TMB is slightly more secure than BBOC because of the server-side refresh token — if you follow best practices.

You can set a very short expiry period for your access tokens (ten minutes or less) to minimize the attack window. The frontend can silently ask the server for a new access token generated from the server-side refresh token every few minutes, so the user does not need to log in again. If you detect unauthorized use of an access token, you can revoke the refresh token and force a user to log in again.

Of course, if an attacker has managed to insert malicious JavaScript into your frontend, they can steal the access tokens again and again, so access token timeouts won't protect you. However, once the user closes their browser, all fraudulent requests must pause. For this reason, mobile and desktop apps are safer than web apps for TMB.
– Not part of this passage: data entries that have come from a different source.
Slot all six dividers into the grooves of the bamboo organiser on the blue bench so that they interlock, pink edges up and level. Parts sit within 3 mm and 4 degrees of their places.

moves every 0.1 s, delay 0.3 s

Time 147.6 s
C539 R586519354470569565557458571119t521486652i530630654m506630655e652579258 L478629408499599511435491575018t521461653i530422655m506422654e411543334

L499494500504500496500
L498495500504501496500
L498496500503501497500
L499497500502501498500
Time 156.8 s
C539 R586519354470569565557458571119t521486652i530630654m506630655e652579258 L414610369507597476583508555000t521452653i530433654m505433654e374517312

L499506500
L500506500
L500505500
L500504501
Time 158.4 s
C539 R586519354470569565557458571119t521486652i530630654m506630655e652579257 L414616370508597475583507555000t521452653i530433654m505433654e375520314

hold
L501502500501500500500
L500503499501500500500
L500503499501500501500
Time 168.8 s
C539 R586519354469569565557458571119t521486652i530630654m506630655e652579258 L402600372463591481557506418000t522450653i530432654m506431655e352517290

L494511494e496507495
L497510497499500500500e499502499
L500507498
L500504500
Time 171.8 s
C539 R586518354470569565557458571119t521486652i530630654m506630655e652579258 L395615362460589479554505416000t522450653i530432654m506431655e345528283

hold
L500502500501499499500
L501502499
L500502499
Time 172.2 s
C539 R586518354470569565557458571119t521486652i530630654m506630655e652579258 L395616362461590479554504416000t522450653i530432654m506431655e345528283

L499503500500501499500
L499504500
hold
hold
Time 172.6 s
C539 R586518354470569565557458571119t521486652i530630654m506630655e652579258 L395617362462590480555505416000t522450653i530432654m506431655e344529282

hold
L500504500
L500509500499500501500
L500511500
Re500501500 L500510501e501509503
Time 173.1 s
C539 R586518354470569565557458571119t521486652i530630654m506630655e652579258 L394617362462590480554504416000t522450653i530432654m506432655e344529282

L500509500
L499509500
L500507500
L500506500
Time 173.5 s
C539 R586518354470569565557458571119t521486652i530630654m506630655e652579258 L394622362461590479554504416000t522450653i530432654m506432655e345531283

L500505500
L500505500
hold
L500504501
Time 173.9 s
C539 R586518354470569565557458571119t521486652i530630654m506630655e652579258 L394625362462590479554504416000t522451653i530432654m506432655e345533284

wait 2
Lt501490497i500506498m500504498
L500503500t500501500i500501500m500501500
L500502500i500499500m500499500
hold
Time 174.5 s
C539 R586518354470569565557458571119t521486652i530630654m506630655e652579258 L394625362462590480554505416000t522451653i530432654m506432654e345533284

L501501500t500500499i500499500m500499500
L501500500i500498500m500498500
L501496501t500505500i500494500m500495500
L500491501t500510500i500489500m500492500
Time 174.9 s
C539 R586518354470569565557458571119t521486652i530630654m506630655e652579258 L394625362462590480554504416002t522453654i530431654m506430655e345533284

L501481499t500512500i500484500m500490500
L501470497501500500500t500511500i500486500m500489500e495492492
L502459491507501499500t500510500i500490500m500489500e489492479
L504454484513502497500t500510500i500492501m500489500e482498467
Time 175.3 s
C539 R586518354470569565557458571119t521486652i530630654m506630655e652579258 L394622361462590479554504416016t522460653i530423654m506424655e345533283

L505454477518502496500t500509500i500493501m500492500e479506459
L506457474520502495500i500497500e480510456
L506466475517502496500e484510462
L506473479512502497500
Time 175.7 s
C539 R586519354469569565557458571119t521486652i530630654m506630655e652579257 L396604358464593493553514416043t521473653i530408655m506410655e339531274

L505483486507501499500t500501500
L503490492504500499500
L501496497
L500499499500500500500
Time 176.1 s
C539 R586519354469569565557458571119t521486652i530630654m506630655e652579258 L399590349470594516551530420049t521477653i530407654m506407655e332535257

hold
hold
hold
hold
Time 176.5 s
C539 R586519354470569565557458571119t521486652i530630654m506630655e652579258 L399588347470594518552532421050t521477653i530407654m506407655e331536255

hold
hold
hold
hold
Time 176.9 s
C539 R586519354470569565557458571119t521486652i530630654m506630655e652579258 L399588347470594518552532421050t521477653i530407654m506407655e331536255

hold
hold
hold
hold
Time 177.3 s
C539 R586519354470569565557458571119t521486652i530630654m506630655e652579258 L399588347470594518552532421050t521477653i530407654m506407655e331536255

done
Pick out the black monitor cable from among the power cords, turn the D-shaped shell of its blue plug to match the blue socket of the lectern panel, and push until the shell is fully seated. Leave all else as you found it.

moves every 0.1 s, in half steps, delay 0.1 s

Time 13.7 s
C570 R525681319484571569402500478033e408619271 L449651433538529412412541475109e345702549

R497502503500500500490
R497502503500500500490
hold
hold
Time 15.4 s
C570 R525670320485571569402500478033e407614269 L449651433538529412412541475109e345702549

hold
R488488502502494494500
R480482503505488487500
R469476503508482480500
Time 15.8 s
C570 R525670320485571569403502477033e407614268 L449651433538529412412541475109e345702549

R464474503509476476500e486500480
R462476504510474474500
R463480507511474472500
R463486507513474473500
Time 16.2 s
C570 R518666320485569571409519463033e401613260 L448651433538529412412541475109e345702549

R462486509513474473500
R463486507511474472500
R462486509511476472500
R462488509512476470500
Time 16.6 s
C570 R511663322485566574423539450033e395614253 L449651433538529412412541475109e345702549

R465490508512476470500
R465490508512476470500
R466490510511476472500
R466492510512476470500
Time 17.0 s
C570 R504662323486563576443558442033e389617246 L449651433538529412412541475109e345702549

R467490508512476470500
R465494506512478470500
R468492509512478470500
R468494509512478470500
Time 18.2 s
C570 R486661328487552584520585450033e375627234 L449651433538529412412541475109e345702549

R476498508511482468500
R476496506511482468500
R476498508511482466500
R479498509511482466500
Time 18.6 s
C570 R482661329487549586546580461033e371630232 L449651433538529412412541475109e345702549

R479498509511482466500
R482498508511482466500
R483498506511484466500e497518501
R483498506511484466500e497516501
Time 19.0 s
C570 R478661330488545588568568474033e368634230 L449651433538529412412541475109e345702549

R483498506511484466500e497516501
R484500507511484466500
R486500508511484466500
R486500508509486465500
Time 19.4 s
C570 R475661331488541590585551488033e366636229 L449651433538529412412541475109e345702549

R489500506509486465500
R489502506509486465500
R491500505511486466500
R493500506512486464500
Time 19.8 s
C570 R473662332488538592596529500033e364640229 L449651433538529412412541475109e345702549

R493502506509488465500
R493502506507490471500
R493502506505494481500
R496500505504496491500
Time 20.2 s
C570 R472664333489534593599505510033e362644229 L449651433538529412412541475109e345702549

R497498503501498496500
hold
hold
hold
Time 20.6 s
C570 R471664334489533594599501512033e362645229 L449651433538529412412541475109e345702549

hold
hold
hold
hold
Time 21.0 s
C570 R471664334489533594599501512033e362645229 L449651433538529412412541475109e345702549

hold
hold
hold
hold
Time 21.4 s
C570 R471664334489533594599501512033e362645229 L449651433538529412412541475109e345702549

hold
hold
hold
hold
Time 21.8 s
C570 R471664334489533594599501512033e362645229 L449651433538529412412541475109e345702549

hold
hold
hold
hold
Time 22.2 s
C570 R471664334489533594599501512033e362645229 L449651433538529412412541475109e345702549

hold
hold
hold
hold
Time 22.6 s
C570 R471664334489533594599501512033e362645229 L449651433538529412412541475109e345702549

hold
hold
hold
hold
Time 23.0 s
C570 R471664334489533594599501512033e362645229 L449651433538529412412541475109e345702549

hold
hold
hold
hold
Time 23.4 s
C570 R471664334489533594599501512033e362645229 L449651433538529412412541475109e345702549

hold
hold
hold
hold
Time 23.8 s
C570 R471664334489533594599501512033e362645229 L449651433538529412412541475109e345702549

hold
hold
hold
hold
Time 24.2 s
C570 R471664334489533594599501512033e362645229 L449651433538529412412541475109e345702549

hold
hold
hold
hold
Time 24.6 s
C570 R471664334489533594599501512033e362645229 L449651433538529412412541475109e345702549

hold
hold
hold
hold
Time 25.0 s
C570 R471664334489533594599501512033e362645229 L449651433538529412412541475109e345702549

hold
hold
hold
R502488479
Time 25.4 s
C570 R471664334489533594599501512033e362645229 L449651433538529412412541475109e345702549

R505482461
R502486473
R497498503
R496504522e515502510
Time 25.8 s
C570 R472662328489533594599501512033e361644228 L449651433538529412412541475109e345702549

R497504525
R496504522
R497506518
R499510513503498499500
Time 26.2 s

For a list of best practices mitigating the danger of client-side token storage, read the IETF's Best Current Practice for OAuth 2.0 Security, or this article summarizing OAuth 2.0 Best Practices for Developers.

TMB with DPoP#

One relatively new technology makes client-side tokens a lot safer — Demonstrating Proof of Possession (DPoP), available as the IETF RFC 9449.

Before DPoP, if an attacker got their hands on your OAuth access token, they could use it to make requests just like you. With DPoP, the token alone isn't sufficient; the client must also prove their identity with a cryptographic signature.

DPoP works by binding the token to a DPoP key, then requiring both the access token and a signature in requests. DPoP-enabled APIs reject any request that isn't signed by the DPoP key.

Your browser stores the DPoP key using a web cryptography API that prevents exfiltration. The browser can sign requests with the DPoP key, but it can't access the key itself.

An attacker that manages to insert malicious JavaScript into your browser could make calls using a token signed by the key. But the token is only useful when the attacker can sign requests with the DPoP key, which is only possible in your browser. So we end up with a risk profile equivalent to BFF:

BFF == TMB with DPoP > TMB > BBOC

FusionAuth added support for DPoP in version 1.63.0. For a great visual walkthrough of the protocol, see the interactive DPoP site.

When to use TMB#

Since TMB is much less secure than BFF, there are few reasons to choose TMB. Below are three:

Latency#

By allowing the browser to call the resource server directly, TMB avoids the extra time it takes to route the call via the app backend. For a general web application, like a bank or forum, this time is irrelevant. But for apps where real-time performance is critical, like games, voice and video chat, or collaborative document editing, this time can create noticeable lag.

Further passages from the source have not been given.